Though caveolae from cardiomyocytes have been show to be enriched in adrenergic receptors, adenylyl cyclase, and related signaling machinery, not much data exists for signaling complexes assembled in animal or human PASMC. It is likely that similar enrichment exists in PASMC, but it is equally likely that, because these cells contain machinery to respond to low Po2, there may be enrichment of a) oxygen sensor(s) such as NADPH-P-450 oxidoreductase complex and/or a heme- and metal-containing motif; b) couplers (e.g., ODCR), signal transduction proteins, and/or modulators (e.g., KChAP, KChIP), and c) effectors such as Kv channels (e.g., Kvl.5) and Ca2+ channels (e.g., VDCC) in caveolae allowing for localized sensing and rapid response to modulate cell physiology (Fig. 9). It has been demonstrated that Kv1.5 specifically targets to caveolae, whereas depletion of cellular cholesterol and inhibition of sphingolipid synthesis alter Kv1.5 channel function (50).

It is possible that caveolae may contribute to regulation of Kv channels during acute and chronic hypoxia. Lipid rafts, of which caveolae are a subclass, are enriched in arachidonic acid (AA) and stresses (e.g., ischemia) can release AA (77, 87). Recent studies involving brain hypoxia (7) and heart ischemia (71) reveal through gene array analysis that a common response is the activation of 12-lipoxygenase, an enzyme that metabolizes AA and generates biologically-active metabolites. Other AA metabolizing enzymes are also induced and their tissue specific expression determines cellular responses to hypoxia. Epoxyeicosatrienoic acids (EETs) are cytochrome P450-derived AA metabolite and have the ability to regulate vascular tone. Though most EETs cause vasodilation through activation of K+ channels, 14,15-EET activates Ca2+ channels and cause Ca2+ influx and induce vasoconstriction (24). Therefore, it is likely that there exists a delicate balance in PASMC between numerous factors that cause relaxation and contraction by modulating Kv channel activity, of which AA metabolites may be a particular regulatory component that can be easily exploited by hypoxia through closing of Kv channels and opening of Ca2+ channels. This would suggest that caveolae and their localized components contribute to the development of hypoxia-mediated Kv channel inhibition, pulmonary vasoconstriction, vascular remodeling, and pulmonary hypertension. Caveolae may thus serve as an organizing center for cellular signaling and the particular responses elicited by hypoxia may be a manifestation of the enriched signaling components in caveolae dependent on the remodeled state of the pulmonary vasculature.

Figure 9. Schematic representation of the organization of ion channels, membrane receptors, and signal transduction proteins in a caveolae. Kv channels within the caveolae are modulated by protein kinase A (PKA), Ca2+ (from the SR and extracellular site), mitochondrial cyt-c and superoxide, EETs/HETEs, and NADPH oxidase-produced superoxide.
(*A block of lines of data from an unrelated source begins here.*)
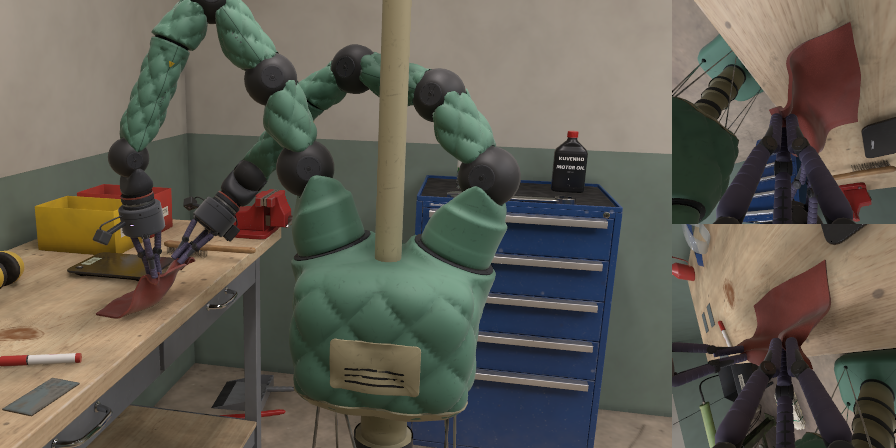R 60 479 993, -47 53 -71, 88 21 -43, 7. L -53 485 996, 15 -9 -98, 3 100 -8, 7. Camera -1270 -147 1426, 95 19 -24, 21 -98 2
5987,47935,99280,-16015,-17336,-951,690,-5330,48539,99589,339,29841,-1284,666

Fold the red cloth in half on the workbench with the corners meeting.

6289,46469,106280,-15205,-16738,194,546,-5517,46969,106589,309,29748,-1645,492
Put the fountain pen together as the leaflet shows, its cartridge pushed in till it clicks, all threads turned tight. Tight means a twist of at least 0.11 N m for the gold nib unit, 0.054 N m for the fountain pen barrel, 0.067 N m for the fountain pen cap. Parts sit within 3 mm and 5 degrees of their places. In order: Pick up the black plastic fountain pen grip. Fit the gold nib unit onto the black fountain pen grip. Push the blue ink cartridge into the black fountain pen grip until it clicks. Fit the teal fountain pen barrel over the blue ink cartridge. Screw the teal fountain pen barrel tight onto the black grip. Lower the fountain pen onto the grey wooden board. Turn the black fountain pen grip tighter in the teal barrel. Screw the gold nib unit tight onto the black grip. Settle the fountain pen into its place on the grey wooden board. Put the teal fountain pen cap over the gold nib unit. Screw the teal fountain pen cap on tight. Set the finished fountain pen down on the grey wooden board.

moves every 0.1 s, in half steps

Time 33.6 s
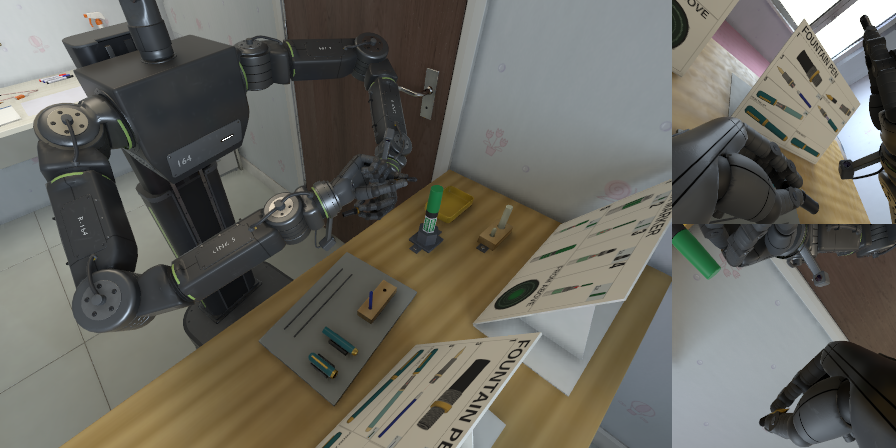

NADPH oxidase is depicted as a multi-subunit enzyme complex comprised of gp91, gp22, p47, p67, p40, and rac proteins. AC, adenylate cyclase; EETs, epoxyeicosatrienoic acids; HETEs, hydroxyeicosatetraenoic acids, P, phosphorylation sites, KChIP, K+ channel interacting protein; KChAP, K+ channel associated proteins; ROS, reactive oxygen species.

Figure 9. Schematic representation of the organization of ion channels, membrane receptors, and signal transduction proteins in a caveolae. Kv channels within the caveolae are modulated by protein kinase A (PKA), Ca2+ (from the SR and extracellular site), mitochondrial cyt-c and superoxide, EETs/HETEs, and NADPH oxidase-produced superoxide. NADPH oxidase is depicted as a multi-subunit enzyme complex comprised of gp91, gp22, p47, p67, p40, and rac proteins. AC, adenylate cyclase; EETs, epoxyeicosatrienoic acids; HETEs, hydroxyeicosatetraenoic acids, P, phosphorylation sites, KChIP, K+ channel interacting protein; KChAP, K+ channel associated proteins; ROS, reactive oxygen species.